While some might think that you need to invest in wonky looking setups that are labeled as “ergonomic” (such as this crazy, reclining desk that’s currently in the works), it’s actually a whole lot easier to get your body into a proper alignment. The easiest thing you can do is just purchase a high-quality desk and chair that allow you to keep your monitor(s) at eye level and your keyboard at a comfortable height. If you choose to spring for fancier options like an Aeron chair from Herman Miller, you may even notice the added benefits of built-in lumbar support and a design that avoids creating localized pressure points.
Reap the Benefits
Not only will you see health benefits for years to come, you’ll also be more productive in the office right away. A well-optimized setup means you’ll stay fresher for longer, need fewer breaks to stretch your legs to relax your wrists, and be able to power through tasks faster will less wasted motion. This is great because it means that your investment won’t just produce intangible results, it could even benefit your business’s bottom line!

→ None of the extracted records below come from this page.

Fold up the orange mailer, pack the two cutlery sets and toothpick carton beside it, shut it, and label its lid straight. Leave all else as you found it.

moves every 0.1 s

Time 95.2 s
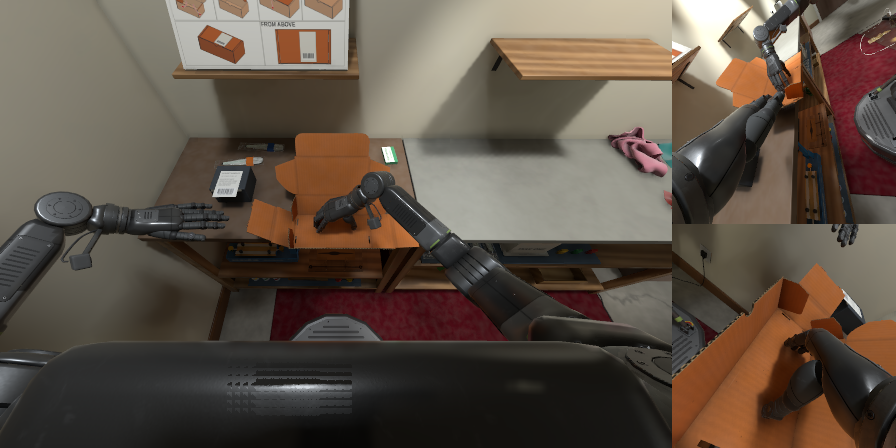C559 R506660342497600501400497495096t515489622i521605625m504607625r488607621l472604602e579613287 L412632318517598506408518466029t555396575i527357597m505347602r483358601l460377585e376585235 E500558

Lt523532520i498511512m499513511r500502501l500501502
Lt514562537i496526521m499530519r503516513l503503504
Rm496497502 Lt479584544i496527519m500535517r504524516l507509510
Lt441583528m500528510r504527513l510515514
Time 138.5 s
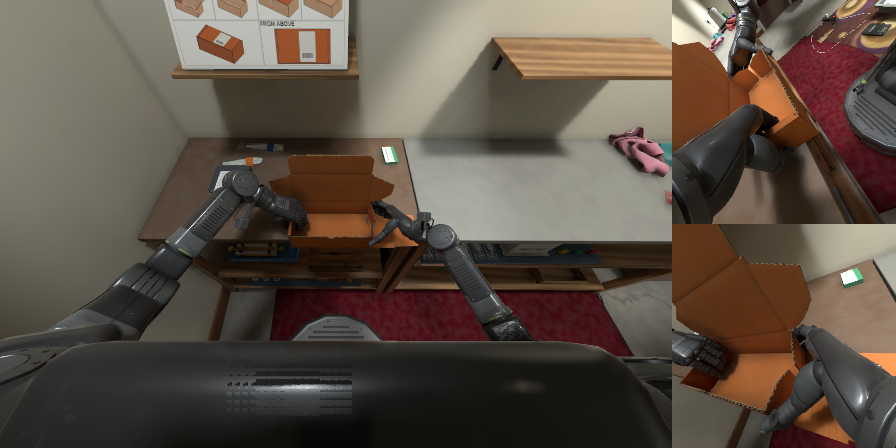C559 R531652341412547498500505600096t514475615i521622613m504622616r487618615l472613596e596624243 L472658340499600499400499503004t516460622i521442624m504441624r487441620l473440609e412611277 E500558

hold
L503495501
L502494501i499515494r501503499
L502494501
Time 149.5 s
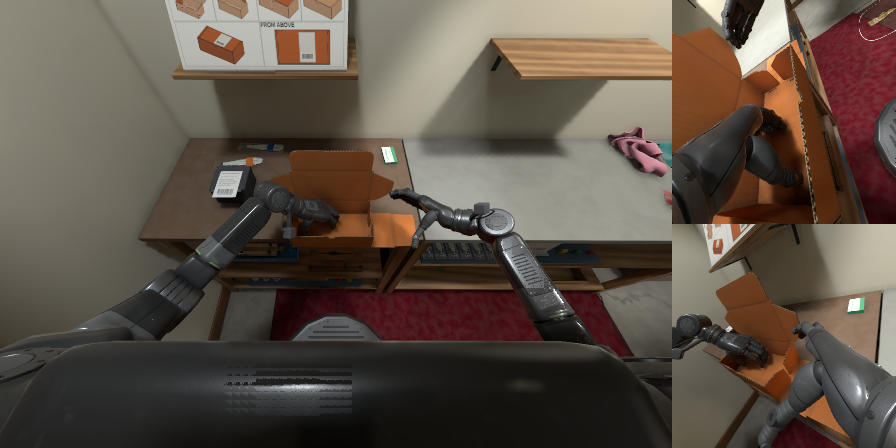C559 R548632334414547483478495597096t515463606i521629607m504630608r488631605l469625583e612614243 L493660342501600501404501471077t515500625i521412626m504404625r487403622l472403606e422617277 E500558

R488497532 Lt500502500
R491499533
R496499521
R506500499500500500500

Ergonomics isn’t just about lining up your chair height just so; the same principles apply to benefiting your entire body. Try purchasing a larger monitor, not just for the higher resolution but also so you can place it a bit further away without squinting. This will reduce eye strain, which (again) can help with fatigue. A small box or footrest under your desk can also help your knees and thighs by preventing you from “locking out” and also boosting circulation.
Implementing these tips aren’t hard—all you need is some direction and the motivation for self-improvement. You’ve poured so much effort into making your business a success; why not spare a little effort on yourself, too?